Akbar of Hindustan
- Author: Parvati Sharma
- Language: English
- Subject: Akbar
- Genre: Biography, Non-fiction
- Published: 2022
- Publisher: Juggernaut Books
- Publication place: India
- Media type: Print
- Pages: 352
- ISBN: 978-93-91165-60-4

= Akbar of Hindustan =

Book by Parvati Sharma

Akbar of Hindustan is a biography of Mughal emperor Akbar written by Indian author Parvati Sharma. Published in 2022 by Juggernaut Books, the book examines Akbar’s reign from 1556 to 1605, focusing on his political strategies, religious policies, and cultural contributions. The book received positive reviews for accessible prose and balanced perspective, with critics noting its contribution to popular historical writing on the Mughal Empire.

== Summary ==
The book chronicles Akbar’s life from his ascension to the Mughal throne at age 13 to his death in 1605. It covers his military campaigns to expand the empire, administrative reforms like the mansabdari system, and diplomatic alliances, including marriages with Rajput princesses. Sharma addresses the misconception that Akbar’s Rajput wife was “Jodha Bai,” identifying her as Harkha Bai and noting the absence of romantic details in historical records. Akbar’s religious initiatives, such as the establishment of the Ibadat Khana for interfaith debates and the promotion of Din-i-Ilahi, are discussed, alongside his patronage of art, literature, and architecture, including the Fatehpur Sikri complex. The narrative avoids modern labels like “secular” but analyses how Akbar’s policies fostered a multicultural empire.
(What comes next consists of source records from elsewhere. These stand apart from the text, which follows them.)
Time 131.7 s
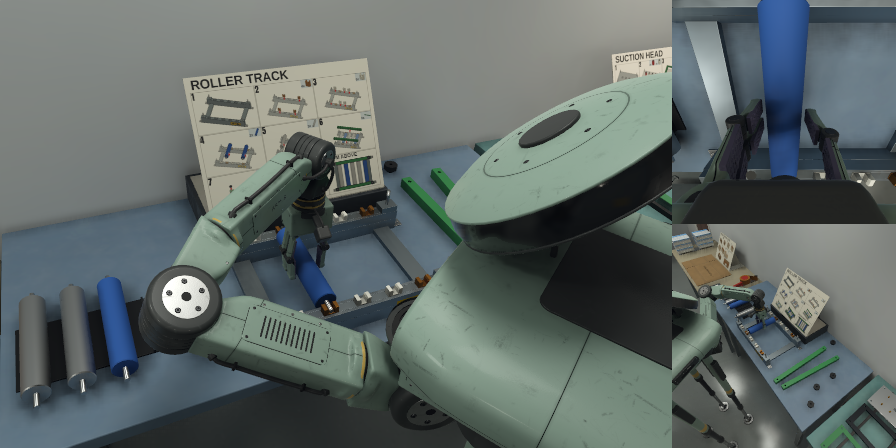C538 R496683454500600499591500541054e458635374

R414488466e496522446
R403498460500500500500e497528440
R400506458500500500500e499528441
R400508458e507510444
== Development and release ==
Parvati Sharma, a Delhi-based historian and author of books like Jahangir: An Intimate Portrait of a Great Mughal, wrote Akbar of Hindustan to offer a nuanced perspective on Akbar’s legacy. The book draws on Mughal chronicles, court records, and secondary sources to correct popular myths, such as the romanticized portrayal of Akbar’s marriage. Sharma conducted research over several years, aiming to make the biography accessible to general readers while maintaining historical accuracy.
Juggernaut Books announced the book in early 2022 and released it in print in June 2022. A digital version was made available later that year.

== Critical reception ==
Akbar of Hindustan was well-received by literary critics. Lakhamt R Hasan of Hindustan Times praised Sharma’s “lucid prose” and ability to depict Akbar’s complexities without idealizing him. Supriya Nair, writing for Scroll.in, noted that the book “presents its subject with all his ambiguities,” balancing Akbar’s tolerance with his military campaigns. The Hindu described it as a “vividly written” account that appeals to both scholars and general readers. Shireen Qudari of LiveMint commended Sharma’s use of primary sources, calling the book a “valuable addition to Mughal historiography.”
Some reviewers suggested improvements. India Today noted that while the book is engaging, it prioritizes narrative flow over exhaustive historical analysis, which might disappoint academic readers. The Indian Express observed that Sharma’s focus on Akbar’s public life leaves less room for his personal relationships, such as those with his family.